Pozelimab (C5 Antibody) BLA for Treatment of Children and Adults with Ultra-rare CHAPLE Disease Accepted for FDA Priority Review

Regeneron Pharmaceuticals, Inc. announced the U.S. Food and Drug Administration (FDA) has accepted for Priority Review the Biologics License Application (BLA) for pozelimab as a treatment for adults and children as young as 1 year of age with CHAPLE disease (also known as CD55 deficiency with Hyperactivation of complement, Angiopathic thrombosis and Protein Losing Enteropathy or CD55-deficient protein-losing enteropathy). There are currently no approved treatments for CHAPLE, an ultra-rare and life-threatening hereditary immune disease driven by an overactivation of the complement system. Pozelimab is an investigational fully human monoclonal antibody designed to block the activity of complement factor C5, a protein involved in complement system activation. The target action date for the FDA decision is August 20, 2023.

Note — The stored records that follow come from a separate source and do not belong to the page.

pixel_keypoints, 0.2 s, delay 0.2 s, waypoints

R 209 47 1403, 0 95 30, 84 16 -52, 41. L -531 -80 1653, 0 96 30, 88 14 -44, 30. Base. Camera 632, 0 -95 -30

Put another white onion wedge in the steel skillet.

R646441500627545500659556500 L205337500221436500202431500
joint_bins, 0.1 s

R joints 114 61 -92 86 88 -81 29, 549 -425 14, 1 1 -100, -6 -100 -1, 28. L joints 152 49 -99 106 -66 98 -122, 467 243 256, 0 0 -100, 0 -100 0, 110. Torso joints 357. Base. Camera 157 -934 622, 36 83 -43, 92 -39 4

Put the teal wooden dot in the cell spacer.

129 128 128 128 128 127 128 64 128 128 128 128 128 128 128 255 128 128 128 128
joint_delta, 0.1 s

Those living with CHAPLE are unable to regulate complement activity due to mutations in the CD55 gene, a protein regulating the body’s complement system which is a mechanism for destroying microbes. Without proper CD55 regulation, the complement system may attack normal cells, causing damage to blood and lymph vessels along the upper digestive tract and leading to the loss of proteins and to blood cells. In most patients, this process results in a range of potentially life-threatening symptoms beginning in infancy, including abdominal pain, bloody diarrhea, vomiting, malnutrition, slow growth, swelling in the legs (edema), recurrent infections, and blood clots. There are fewer than 100 patients worldwide who are known to have CHAPLE.

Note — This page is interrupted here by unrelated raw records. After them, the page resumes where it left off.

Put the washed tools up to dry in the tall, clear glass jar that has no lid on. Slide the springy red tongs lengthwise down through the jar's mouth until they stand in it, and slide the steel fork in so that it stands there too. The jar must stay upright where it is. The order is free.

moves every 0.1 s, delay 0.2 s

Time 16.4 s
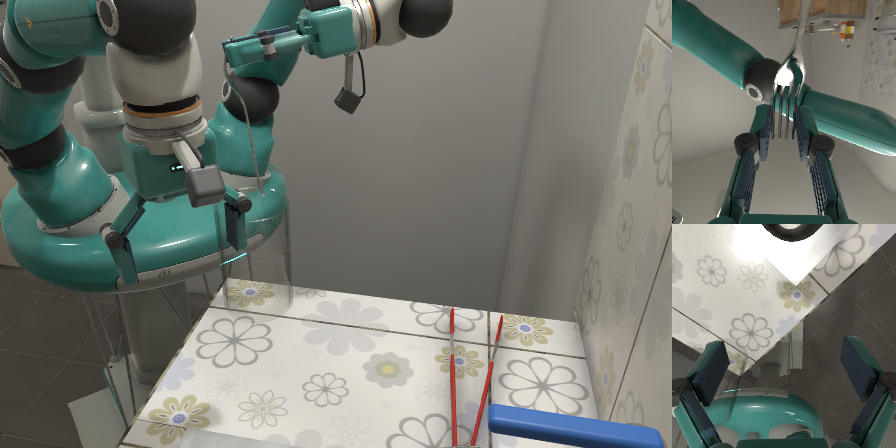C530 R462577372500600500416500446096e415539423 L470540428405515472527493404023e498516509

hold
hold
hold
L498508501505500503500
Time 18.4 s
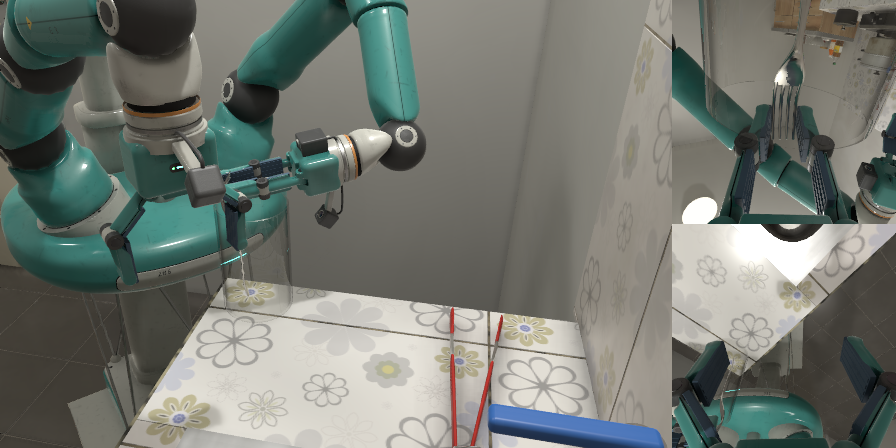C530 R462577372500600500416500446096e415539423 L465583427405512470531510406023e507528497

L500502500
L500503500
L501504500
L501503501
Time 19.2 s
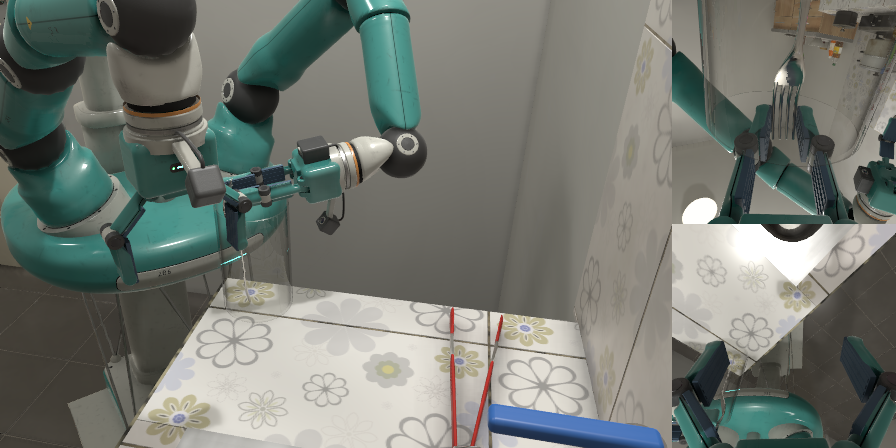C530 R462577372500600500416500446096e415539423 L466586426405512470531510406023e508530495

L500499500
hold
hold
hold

The BLA is supported by results from a Phase 2/3 open-label trial that investigated the efficacy and safety of pozelimab in 10 patients aged 1 year or older. Patients were given a single loading dose of pozelimab 30 mg/kg intravenously on day 1, followed by subcutaneous weekly weight-based doses of pozelimab. At 24 weeks, the co-primary endpoints were achieved with 100% of patients experiencing rapid and sustained normalization of serum albumin (a disease biomarker) and improvement or no worsening of clinical symptoms. Clinical symptoms evaluated, included abdominal pain, number of bowel movements per day, and investigator-assessed facial and peripheral edema. Analyses of secondary endpoints also demonstrated marked reductions in hospitalization days and total number of albumin transfusions, as well as clinically meaningful increases in body weight for age and stature for age. Adverse events (AEs), which occurred in 7 of 10 patients, were limited to those of mild or moderate severity with the most common being iron deficiency, pyrexia, rhinitis, urticaria and vomiting (n=2 each). No AEs led to treatment discontinuation.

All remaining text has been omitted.